Summary: Pathologies of Neural Models Make Interpretations Difficult (EMNLP 2018)

Sameer Singh
Published in
2 min readOct 8, 2018


Authors: Shi Feng, Eric Wallace, Alvin Grissom II, Mohit Iyyer, Pedro Rodriguez, Jordan Boyd-Graber

Interpretability of machine learning often focuses on what are the most important parts of the input for the model: that’s what the gradient-based saliency methods do, that’s what LIME does, and that’s what the methods for identifying adversaries do. The underlying notion is to identify parts of the input that, if removed, result in a different prediction by the model.

Instead, this paper focuses on input reduction, removing as much of the input as possible, without changing the prediction. Similar ideas have appeared recently with different names: I personally like overstability, like in another paper at EMNLP 2018, and we used sufficient conditions to describe a related concept AAAI 2018. These approaches find the parts of the input that the model is not looking at: ones we can remove without changing the prediction.

Back to the paper, they study three important NLP tasks (SQuAD, VQA, and SNLI) and pick a model each. They remove tokens iteratively by picking ones with the smallest gradient till the prediction changes, thus finding the largest change to the input that doesn’t change the prediction. They also include a beam-search variation of this greedy approach. The examples, some shown below, are really “impressive”!

From the original paper (link:

The paper, after confirming this reduction is pathological and is no way meaningful to humans, goes on to provide some insightful thoughts on why is it that saliency/importance based methods pick parts so different from the reduction ones. In particular, they point out how neural nets can be over-confident about arbitrary-looking input, and how gradient/saliency-based methods (or even LIME, since it makes a linear approximation) do not capture the strong second-order effects that are clearly present in the neural networks. As an additional contribution, they introduce an entropy-based data-augmentation loss (“the model should not be confident on these reduced inputs!”) and show that it addresses the problem (to some extent).
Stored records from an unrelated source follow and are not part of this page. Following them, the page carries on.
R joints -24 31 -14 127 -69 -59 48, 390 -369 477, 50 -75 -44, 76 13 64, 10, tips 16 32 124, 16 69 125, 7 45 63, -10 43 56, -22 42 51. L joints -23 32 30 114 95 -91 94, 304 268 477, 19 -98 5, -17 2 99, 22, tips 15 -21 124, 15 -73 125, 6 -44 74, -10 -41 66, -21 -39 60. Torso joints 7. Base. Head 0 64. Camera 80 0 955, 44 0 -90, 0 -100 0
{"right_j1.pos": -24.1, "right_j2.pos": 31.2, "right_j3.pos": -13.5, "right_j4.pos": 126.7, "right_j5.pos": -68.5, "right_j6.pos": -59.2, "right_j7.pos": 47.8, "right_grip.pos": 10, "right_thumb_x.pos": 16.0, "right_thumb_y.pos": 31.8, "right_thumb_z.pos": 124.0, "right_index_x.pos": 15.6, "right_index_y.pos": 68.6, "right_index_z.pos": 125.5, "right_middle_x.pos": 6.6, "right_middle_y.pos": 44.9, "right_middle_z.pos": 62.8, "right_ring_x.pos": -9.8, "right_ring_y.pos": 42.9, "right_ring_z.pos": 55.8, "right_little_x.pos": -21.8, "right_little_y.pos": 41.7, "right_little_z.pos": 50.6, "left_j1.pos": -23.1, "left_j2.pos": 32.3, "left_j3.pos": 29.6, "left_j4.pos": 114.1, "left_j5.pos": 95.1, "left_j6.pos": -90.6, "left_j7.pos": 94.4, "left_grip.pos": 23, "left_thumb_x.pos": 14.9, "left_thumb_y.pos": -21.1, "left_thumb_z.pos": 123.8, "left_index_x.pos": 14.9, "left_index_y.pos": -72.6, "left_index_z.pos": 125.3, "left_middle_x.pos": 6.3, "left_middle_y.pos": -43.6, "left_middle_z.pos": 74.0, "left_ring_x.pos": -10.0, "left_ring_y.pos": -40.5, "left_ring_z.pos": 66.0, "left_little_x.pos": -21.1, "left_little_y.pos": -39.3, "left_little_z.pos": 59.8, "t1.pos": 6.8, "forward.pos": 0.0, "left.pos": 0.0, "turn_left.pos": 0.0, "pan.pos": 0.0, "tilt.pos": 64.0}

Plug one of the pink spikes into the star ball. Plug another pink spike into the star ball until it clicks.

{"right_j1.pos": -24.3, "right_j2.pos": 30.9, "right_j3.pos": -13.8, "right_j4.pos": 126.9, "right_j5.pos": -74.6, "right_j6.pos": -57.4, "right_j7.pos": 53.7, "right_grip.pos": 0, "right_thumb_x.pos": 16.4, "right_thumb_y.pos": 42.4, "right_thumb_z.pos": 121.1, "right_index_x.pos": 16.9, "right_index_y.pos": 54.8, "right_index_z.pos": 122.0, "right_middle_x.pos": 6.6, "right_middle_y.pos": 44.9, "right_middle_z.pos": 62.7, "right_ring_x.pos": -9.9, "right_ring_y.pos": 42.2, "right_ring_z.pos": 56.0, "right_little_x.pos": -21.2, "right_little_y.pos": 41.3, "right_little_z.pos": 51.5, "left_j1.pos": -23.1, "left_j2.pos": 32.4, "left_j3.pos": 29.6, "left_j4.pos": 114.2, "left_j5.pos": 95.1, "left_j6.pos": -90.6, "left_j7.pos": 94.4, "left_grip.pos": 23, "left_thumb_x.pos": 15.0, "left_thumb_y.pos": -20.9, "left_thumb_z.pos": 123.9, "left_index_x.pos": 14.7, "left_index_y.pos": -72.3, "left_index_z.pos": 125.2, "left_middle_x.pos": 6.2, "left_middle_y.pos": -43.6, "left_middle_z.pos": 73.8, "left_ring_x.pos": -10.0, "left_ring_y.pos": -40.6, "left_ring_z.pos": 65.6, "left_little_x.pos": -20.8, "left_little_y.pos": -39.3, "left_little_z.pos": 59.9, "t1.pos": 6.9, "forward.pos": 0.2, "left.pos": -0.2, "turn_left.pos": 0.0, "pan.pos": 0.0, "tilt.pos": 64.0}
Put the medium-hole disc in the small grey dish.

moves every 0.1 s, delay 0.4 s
Being a big fan of such tools for analyzing neural networks, this paper was a really fun read for me. It provides even more examples of how these systems are brittle, but doesn’t just go “haha, look at this terrible model”, but instead gives useful insights for why this might happen, and some potentially impactful ideas on addressing this. To continue this line of research, I am curious about characterizing these observations somehow in a useful way, e.g. in retrospect, if we had this tool a few years ago, how would it helped us diagnose that SQuAD models are mostly performing a version of lexical matching?